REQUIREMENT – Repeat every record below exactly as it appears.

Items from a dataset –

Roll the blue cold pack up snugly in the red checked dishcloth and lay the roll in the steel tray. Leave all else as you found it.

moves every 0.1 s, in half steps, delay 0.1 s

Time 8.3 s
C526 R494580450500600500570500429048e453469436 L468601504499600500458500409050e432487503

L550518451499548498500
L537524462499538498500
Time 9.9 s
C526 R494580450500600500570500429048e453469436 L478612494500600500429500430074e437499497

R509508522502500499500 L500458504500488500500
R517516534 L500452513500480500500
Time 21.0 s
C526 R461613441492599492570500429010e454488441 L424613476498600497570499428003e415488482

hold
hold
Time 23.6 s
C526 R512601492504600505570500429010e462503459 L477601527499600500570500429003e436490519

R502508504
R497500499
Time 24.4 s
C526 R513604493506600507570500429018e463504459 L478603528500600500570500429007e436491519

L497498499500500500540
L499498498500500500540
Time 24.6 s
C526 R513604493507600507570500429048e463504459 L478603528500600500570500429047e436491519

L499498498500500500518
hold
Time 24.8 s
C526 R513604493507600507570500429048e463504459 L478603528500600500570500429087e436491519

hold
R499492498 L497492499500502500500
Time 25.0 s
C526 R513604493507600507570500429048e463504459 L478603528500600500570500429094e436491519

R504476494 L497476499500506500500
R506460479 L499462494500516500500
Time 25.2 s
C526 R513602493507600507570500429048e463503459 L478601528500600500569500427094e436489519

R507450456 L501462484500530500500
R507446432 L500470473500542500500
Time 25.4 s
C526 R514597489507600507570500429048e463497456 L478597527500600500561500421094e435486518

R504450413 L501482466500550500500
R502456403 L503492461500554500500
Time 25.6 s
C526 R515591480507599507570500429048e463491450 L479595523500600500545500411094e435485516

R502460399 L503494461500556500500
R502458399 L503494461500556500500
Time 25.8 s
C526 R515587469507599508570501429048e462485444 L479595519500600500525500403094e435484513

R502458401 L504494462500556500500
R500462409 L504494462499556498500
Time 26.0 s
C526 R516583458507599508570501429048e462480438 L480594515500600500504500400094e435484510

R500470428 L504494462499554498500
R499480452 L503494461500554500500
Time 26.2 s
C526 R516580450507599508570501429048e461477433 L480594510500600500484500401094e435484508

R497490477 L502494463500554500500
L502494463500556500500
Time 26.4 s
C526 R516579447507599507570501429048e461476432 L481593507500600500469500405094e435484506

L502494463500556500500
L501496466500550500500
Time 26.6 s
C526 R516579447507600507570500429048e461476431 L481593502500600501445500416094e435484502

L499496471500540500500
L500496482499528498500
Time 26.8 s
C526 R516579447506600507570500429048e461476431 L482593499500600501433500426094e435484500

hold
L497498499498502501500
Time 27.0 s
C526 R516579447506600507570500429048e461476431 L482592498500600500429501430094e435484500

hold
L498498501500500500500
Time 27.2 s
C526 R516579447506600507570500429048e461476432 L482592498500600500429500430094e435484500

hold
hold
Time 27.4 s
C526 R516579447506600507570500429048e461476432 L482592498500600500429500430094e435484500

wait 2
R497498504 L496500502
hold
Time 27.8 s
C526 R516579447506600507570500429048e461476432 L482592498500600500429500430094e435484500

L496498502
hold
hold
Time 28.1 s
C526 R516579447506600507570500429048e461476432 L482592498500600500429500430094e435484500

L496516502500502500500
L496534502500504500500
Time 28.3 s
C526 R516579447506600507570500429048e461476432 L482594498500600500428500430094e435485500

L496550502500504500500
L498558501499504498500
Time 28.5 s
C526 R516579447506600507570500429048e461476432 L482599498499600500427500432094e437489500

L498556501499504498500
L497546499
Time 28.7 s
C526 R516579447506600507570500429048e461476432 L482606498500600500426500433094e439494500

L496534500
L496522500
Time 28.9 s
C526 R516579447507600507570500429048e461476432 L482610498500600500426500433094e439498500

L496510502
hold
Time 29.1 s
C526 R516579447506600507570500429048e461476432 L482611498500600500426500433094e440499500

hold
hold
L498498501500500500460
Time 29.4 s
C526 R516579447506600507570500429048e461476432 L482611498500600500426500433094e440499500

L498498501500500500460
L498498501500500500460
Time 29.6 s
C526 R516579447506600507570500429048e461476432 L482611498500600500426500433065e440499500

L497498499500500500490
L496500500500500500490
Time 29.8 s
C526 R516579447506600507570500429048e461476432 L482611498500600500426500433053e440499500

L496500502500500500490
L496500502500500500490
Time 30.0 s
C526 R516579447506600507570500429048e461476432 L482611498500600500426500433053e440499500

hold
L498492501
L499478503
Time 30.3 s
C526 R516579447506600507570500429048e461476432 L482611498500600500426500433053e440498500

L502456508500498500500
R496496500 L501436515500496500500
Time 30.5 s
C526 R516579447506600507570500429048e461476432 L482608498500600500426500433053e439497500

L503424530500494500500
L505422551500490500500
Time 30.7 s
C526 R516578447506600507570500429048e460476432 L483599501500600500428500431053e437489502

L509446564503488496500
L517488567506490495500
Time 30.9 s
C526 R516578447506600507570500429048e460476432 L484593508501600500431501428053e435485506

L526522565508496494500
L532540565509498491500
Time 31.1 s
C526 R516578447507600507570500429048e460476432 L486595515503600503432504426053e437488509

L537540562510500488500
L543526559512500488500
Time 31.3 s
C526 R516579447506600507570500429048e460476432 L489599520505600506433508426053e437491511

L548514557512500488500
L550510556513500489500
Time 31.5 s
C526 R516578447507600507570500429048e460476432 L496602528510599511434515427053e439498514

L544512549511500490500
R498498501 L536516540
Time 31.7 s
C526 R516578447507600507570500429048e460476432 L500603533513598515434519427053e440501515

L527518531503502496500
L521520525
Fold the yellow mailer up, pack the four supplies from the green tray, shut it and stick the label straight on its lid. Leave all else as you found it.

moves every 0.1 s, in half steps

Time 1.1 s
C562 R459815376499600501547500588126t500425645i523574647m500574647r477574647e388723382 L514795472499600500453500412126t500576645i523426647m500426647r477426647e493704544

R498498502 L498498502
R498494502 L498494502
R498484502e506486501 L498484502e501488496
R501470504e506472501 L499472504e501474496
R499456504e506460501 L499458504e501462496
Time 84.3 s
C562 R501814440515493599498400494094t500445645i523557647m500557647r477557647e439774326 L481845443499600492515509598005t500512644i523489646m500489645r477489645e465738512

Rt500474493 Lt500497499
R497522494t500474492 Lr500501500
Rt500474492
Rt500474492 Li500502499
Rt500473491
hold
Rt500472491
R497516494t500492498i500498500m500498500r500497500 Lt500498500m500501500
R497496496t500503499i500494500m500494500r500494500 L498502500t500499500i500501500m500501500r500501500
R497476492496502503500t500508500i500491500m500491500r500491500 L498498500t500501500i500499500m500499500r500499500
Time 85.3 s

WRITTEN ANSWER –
Roll the blue cold pack up snugly in the red checked dishcloth and lay the roll in the steel tray. Leave all else as you found it.

moves every 0.1 s, in half steps, delay 0.1 s

Time 8.3 s
C526 R494580450500600500570500429048e453469436 L468601504499600500458500409050e432487503

L550518451499548498500
L537524462499538498500
Time 9.9 s
C526 R494580450500600500570500429048e453469436 L478612494500600500429500430074e437499497

R509508522502500499500 L500458504500488500500
R517516534 L500452513500480500500
Time 21.0 s
C526 R461613441492599492570500429010e454488441 L424613476498600497570499428003e415488482

hold
hold
Time 23.6 s
C526 R512601492504600505570500429010e462503459 L477601527499600500570500429003e436490519

R502508504
R497500499
Time 24.4 s
C526 R513604493506600507570500429018e463504459 L478603528500600500570500429007e436491519

L497498499500500500540
L499498498500500500540
Time 24.6 s
C526 R513604493507600507570500429048e463504459 L478603528500600500570500429047e436491519

L499498498500500500518
hold
Time 24.8 s
C526 R513604493507600507570500429048e463504459 L478603528500600500570500429087e436491519

hold
R499492498 L497492499500502500500
Time 25.0 s
C526 R513604493507600507570500429048e463504459 L478603528500600500570500429094e436491519

R504476494 L497476499500506500500
R506460479 L499462494500516500500
Time 25.2 s
C526 R513602493507600507570500429048e463503459 L478601528500600500569500427094e436489519

R507450456 L501462484500530500500
R507446432 L500470473500542500500
Time 25.4 s
C526 R514597489507600507570500429048e463497456 L478597527500600500561500421094e435486518

R504450413 L501482466500550500500
R502456403 L503492461500554500500
Time 25.6 s
C526 R515591480507599507570500429048e463491450 L479595523500600500545500411094e435485516

R502460399 L503494461500556500500
R502458399 L503494461500556500500
Time 25.8 s
C526 R515587469507599508570501429048e462485444 L479595519500600500525500403094e435484513

R502458401 L504494462500556500500
R500462409 L504494462499556498500
Time 26.0 s
C526 R516583458507599508570501429048e462480438 L480594515500600500504500400094e435484510

R500470428 L504494462499554498500
R499480452 L503494461500554500500
Time 26.2 s
C526 R516580450507599508570501429048e461477433 L480594510500600500484500401094e435484508

R497490477 L502494463500554500500
L502494463500556500500
Time 26.4 s
C526 R516579447507599507570501429048e461476432 L481593507500600500469500405094e435484506

L502494463500556500500
L501496466500550500500
Time 26.6 s
C526 R516579447507600507570500429048e461476431 L481593502500600501445500416094e435484502

L499496471500540500500
L500496482499528498500
Time 26.8 s
C526 R516579447506600507570500429048e461476431 L482593499500600501433500426094e435484500

hold
L497498499498502501500
Time 27.0 s
C526 R516579447506600507570500429048e461476431 L482592498500600500429501430094e435484500

hold
L498498501500500500500
Time 27.2 s
C526 R516579447506600507570500429048e461476432 L482592498500600500429500430094e435484500

hold
hold
Time 27.4 s
C526 R516579447506600507570500429048e461476432 L482592498500600500429500430094e435484500

wait 2
R497498504 L496500502
hold
Time 27.8 s
C526 R516579447506600507570500429048e461476432 L482592498500600500429500430094e435484500

L496498502
hold
hold
Time 28.1 s
C526 R516579447506600507570500429048e461476432 L482592498500600500429500430094e435484500

L496516502500502500500
L496534502500504500500
Time 28.3 s
C526 R516579447506600507570500429048e461476432 L482594498500600500428500430094e435485500

L496550502500504500500
L498558501499504498500
Time 28.5 s
C526 R516579447506600507570500429048e461476432 L482599498499600500427500432094e437489500

L498556501499504498500
L497546499
Time 28.7 s
C526 R516579447506600507570500429048e461476432 L482606498500600500426500433094e439494500

L496534500
L496522500
Time 28.9 s
C526 R516579447507600507570500429048e461476432 L482610498500600500426500433094e439498500

L496510502
hold
Time 29.1 s
C526 R516579447506600507570500429048e461476432 L482611498500600500426500433094e440499500

hold
hold
L498498501500500500460
Time 29.4 s
C526 R516579447506600507570500429048e461476432 L482611498500600500426500433094e440499500

L498498501500500500460
L498498501500500500460
Time 29.6 s
C526 R516579447506600507570500429048e461476432 L482611498500600500426500433065e440499500

L497498499500500500490
L496500500500500500490
Time 29.8 s
C526 R516579447506600507570500429048e461476432 L482611498500600500426500433053e440499500

L496500502500500500490
L496500502500500500490
Time 30.0 s
C526 R516579447506600507570500429048e461476432 L482611498500600500426500433053e440499500

hold
L498492501
L499478503
Time 30.3 s
C526 R516579447506600507570500429048e461476432 L482611498500600500426500433053e440498500

L502456508500498500500
R496496500 L501436515500496500500
Time 30.5 s
C526 R516579447506600507570500429048e461476432 L482608498500600500426500433053e439497500

L503424530500494500500
L505422551500490500500
Time 30.7 s
C526 R516578447506600507570500429048e460476432 L483599501500600500428500431053e437489502

L509446564503488496500
L517488567506490495500
Time 30.9 s
C526 R516578447506600507570500429048e460476432 L484593508501600500431501428053e435485506

L526522565508496494500
L532540565509498491500
Time 31.1 s
C526 R516578447507600507570500429048e460476432 L486595515503600503432504426053e437488509

L537540562510500488500
L543526559512500488500
Time 31.3 s
C526 R516579447506600507570500429048e460476432 L489599520505600506433508426053e437491511

L548514557512500488500
L550510556513500489500
Time 31.5 s
C526 R516578447507600507570500429048e460476432 L496602528510599511434515427053e439498514

L544512549511500490500
R498498501 L536516540
Time 31.7 s
C526 R516578447507600507570500429048e460476432 L500603533513598515434519427053e440501515

L527518531503502496500
L521520525
Fold the yellow mailer up, pack the four supplies from the green tray, shut it and stick the label straight on its lid. Leave all else as you found it.

moves every 0.1 s, in half steps

Time 1.1 s
C562 R459815376499600501547500588126t500425645i523574647m500574647r477574647e388723382 L514795472499600500453500412126t500576645i523426647m500426647r477426647e493704544

R498498502 L498498502
R498494502 L498494502
R498484502e506486501 L498484502e501488496
R501470504e506472501 L499472504e501474496
R499456504e506460501 L499458504e501462496
Time 84.3 s
C562 R501814440515493599498400494094t500445645i523557647m500557647r477557647e439774326 L481845443499600492515509598005t500512644i523489646m500489645r477489645e465738512

Rt500474493 Lt500497499
R497522494t500474492 Lr500501500
Rt500474492
Rt500474492 Li500502499
Rt500473491
hold
Rt500472491
R497516494t500492498i500498500m500498500r500497500 Lt500498500m500501500
R497496496t500503499i500494500m500494500r500494500 L498502500t500499500i500501500m500501500r500501500
R497476492496502503500t500508500i500491500m500491500r500491500 L498498500t500501500i500499500m500499500r500499500
Time 85.3 s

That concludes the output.